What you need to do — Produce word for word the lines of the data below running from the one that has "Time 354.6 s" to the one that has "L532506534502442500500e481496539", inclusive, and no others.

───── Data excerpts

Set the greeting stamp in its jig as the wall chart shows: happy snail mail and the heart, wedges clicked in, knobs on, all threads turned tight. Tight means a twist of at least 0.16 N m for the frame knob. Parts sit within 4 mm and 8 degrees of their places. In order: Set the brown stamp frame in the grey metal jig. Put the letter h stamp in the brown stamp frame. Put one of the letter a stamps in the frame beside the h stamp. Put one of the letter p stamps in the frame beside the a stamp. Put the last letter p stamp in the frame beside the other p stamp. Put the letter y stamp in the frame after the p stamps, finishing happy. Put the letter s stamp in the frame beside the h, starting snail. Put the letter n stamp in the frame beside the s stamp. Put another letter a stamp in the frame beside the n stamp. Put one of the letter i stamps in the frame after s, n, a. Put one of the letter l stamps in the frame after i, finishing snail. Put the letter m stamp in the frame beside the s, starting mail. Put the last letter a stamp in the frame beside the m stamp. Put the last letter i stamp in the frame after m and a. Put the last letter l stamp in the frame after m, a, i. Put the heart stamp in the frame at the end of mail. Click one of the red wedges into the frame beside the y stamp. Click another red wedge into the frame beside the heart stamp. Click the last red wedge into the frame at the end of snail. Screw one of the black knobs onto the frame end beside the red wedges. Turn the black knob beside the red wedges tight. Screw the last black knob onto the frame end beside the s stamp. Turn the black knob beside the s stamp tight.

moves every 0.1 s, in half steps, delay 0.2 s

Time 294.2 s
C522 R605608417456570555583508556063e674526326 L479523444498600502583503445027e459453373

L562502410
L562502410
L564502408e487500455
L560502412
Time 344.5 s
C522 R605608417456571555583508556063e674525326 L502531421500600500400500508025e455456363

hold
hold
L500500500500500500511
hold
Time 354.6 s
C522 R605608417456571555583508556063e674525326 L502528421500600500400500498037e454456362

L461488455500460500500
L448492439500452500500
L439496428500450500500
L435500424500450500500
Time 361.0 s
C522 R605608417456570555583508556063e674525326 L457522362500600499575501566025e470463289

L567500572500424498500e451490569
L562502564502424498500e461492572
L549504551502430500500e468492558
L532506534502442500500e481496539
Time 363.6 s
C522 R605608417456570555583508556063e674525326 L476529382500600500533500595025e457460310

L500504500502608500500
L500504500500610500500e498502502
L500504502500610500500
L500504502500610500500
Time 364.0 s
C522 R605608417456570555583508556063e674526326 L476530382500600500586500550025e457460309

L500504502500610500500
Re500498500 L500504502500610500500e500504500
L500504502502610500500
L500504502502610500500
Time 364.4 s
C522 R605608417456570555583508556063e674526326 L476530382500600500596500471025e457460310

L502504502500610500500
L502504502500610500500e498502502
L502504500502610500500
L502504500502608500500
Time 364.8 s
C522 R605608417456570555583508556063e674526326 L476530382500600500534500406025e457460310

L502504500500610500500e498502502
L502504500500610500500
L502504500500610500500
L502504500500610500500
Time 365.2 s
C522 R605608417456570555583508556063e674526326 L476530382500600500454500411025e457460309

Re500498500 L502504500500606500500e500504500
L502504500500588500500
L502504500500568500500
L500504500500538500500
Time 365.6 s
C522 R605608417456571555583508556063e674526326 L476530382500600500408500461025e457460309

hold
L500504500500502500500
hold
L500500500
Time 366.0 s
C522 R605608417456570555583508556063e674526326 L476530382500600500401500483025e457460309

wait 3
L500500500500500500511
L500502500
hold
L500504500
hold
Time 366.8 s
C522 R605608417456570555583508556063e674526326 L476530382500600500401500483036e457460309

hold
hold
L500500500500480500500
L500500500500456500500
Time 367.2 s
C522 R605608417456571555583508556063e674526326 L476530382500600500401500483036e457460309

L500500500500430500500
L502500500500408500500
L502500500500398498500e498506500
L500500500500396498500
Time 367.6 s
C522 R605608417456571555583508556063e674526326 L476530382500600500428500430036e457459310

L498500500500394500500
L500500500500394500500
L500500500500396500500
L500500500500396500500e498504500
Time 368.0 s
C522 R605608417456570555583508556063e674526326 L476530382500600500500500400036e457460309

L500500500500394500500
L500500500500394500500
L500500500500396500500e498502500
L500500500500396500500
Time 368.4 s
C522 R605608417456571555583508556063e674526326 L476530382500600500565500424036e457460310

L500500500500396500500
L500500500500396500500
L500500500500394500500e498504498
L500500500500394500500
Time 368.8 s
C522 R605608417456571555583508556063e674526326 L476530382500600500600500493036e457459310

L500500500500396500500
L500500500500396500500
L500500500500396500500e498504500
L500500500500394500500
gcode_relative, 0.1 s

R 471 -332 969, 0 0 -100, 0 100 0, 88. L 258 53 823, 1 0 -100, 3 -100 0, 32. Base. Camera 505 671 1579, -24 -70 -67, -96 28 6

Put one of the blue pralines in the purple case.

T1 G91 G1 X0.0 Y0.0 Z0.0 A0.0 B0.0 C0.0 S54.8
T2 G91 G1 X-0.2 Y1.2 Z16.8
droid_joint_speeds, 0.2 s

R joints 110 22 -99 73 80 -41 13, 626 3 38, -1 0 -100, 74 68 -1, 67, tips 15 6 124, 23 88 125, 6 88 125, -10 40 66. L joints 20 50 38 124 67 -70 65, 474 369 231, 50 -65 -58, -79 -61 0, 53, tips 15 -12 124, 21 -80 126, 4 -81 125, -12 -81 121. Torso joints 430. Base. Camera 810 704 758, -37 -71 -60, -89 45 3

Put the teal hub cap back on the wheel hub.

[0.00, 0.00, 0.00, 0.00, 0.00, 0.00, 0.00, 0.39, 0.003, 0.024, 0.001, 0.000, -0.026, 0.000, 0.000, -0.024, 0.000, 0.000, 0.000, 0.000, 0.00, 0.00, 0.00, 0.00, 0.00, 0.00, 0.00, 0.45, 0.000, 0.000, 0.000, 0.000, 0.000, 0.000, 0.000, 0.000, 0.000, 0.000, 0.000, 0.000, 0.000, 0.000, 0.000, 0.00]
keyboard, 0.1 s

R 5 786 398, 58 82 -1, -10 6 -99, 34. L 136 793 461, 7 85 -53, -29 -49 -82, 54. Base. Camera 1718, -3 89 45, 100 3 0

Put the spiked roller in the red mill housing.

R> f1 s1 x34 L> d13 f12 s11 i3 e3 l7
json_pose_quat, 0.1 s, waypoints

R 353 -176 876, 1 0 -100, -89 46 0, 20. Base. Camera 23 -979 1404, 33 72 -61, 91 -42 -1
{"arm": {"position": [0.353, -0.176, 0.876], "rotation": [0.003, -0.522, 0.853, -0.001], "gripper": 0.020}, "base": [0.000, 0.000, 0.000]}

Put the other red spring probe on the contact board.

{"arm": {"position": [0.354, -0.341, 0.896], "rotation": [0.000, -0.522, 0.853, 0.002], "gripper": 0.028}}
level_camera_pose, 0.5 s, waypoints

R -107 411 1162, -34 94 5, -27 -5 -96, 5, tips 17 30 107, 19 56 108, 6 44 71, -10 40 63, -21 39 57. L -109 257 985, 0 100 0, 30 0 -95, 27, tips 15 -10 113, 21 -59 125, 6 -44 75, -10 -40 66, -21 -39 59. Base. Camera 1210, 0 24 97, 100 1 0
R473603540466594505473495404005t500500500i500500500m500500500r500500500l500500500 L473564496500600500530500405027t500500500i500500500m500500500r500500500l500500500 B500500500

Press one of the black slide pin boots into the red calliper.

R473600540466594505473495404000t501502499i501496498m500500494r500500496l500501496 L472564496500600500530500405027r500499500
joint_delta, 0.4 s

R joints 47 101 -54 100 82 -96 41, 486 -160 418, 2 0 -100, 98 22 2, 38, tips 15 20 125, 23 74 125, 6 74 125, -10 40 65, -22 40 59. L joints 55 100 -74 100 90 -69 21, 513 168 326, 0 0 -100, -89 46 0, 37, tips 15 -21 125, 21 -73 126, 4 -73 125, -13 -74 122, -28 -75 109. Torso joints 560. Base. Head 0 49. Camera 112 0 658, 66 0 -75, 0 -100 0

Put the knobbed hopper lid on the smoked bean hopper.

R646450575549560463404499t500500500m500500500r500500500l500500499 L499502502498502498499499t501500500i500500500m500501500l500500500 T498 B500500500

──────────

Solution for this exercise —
Time 354.6 s
C522 R605608417456571555583508556063e674525326 L502528421500600500400500498037e454456362

L461488455500460500500
L448492439500452500500
L439496428500450500500
L435500424500450500500
Time 361.0 s
C522 R605608417456570555583508556063e674525326 L457522362500600499575501566025e470463289

L567500572500424498500e451490569
L562502564502424498500e461492572
L549504551502430500500e468492558
L532506534502442500500e481496539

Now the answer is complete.